School is voor een op de vier kinderen en jongeren stressoorzaak nummer 1. Dat blijkt uit het onderzoek in opdracht van UNICEF Nederland onder leerlingen in de leeftijd van 10 tot 18 jaar.
In het rapport Geluk onder Druk? staat dat drie op de vier jongeren in Nederland goed in hun vel zitten. ‘Ze hebben veerkracht om weer op te krabbelen als het tegenzit, voelen zich prettig door steun van familie en vrienden en zijn en doen leuke dingen in hun vrije tijd. En als ze stress of spanning ervaren is dat voornamelijk door school en huiswerk.

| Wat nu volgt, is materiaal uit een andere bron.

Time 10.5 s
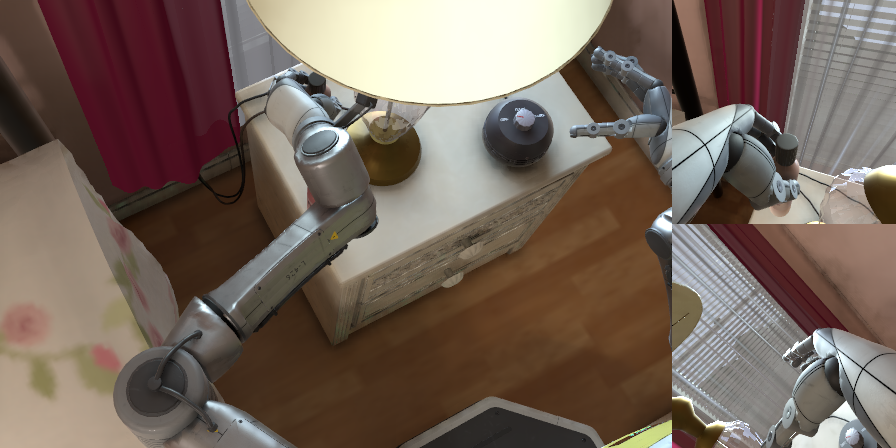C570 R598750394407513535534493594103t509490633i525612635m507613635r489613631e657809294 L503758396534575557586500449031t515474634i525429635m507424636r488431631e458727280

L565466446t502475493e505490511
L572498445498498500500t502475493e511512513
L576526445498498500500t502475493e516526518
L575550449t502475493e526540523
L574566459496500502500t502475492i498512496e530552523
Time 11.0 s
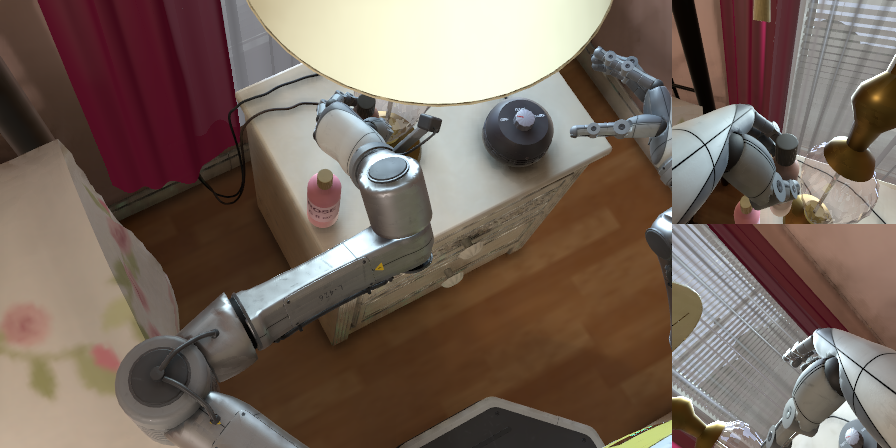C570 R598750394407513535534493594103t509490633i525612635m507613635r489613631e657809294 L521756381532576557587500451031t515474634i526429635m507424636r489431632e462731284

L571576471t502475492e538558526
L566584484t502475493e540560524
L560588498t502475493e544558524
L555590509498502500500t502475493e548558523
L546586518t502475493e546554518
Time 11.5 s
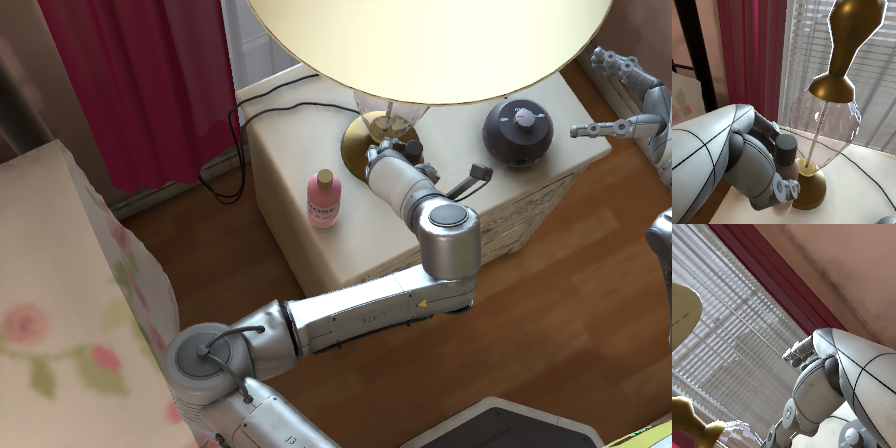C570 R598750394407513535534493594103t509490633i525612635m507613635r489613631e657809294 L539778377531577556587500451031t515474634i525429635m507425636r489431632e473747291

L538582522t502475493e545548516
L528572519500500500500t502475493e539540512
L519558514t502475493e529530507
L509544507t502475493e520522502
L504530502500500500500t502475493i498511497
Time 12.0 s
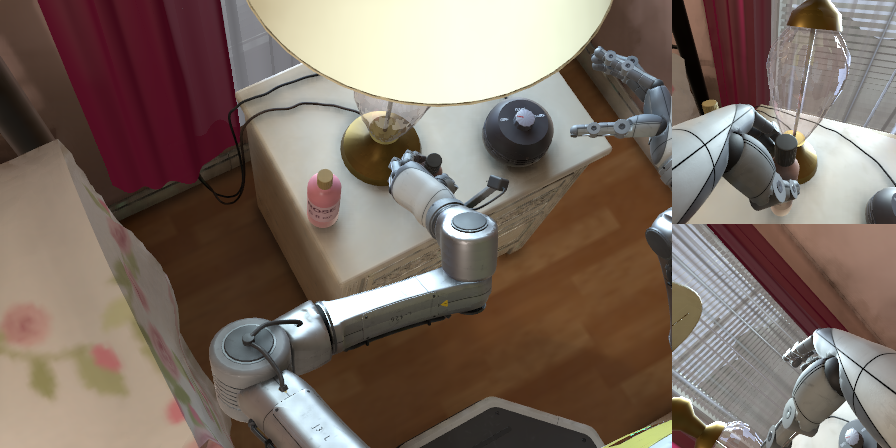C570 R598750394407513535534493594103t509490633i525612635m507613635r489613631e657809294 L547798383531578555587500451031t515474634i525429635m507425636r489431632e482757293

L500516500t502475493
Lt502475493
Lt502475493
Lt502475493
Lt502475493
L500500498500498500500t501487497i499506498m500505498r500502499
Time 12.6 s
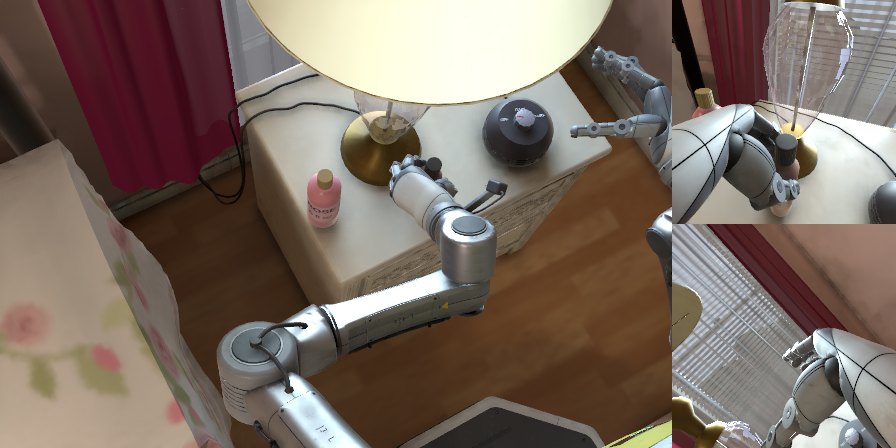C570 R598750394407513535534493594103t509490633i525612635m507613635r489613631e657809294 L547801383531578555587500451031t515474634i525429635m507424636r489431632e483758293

Ook de omgang met leeftijdgenoten is iets waar jongeren soms lastig mee om kunnen gaan’, zo meldt UNICEF Nederland.
Stress door school is de afgelopen jaren sterk toegenomen, zo blijkt uit het onderwijs. Eén op de vier jongeren heeft het vaakst stress door school. ‘En schooldruk is niet alleen vervelend, maar dit onderzoek laat ook zien dat hoe meer druk ze ervaren, hoe minder tevreden ze zijn in hun leven. Eén op de drie scholieren kampt met druk om te voldoen aan verwachtingen van zichzelf of van anderen. Ook zegt één op de tien jongeren onvoldoende vrije tijd te hebben.’
Social media
Uit het onderzoek komt ook naar voren dat slechts 2% van de jongeren in Nederland aangeeft stress te ervaren door social media. ‘Met name volwassenen denken vaak dat jongeren vooral stress hebben van social media, maar uit ons onderzoek blijkt het tegendeel: schoolwerk is de grootste stressfactor. Daarom is het zo belangrijk dat we jongeren zelf om hun mening vragen,’ aldus directeur Suzanne Laszlo van UNICEF Nederland.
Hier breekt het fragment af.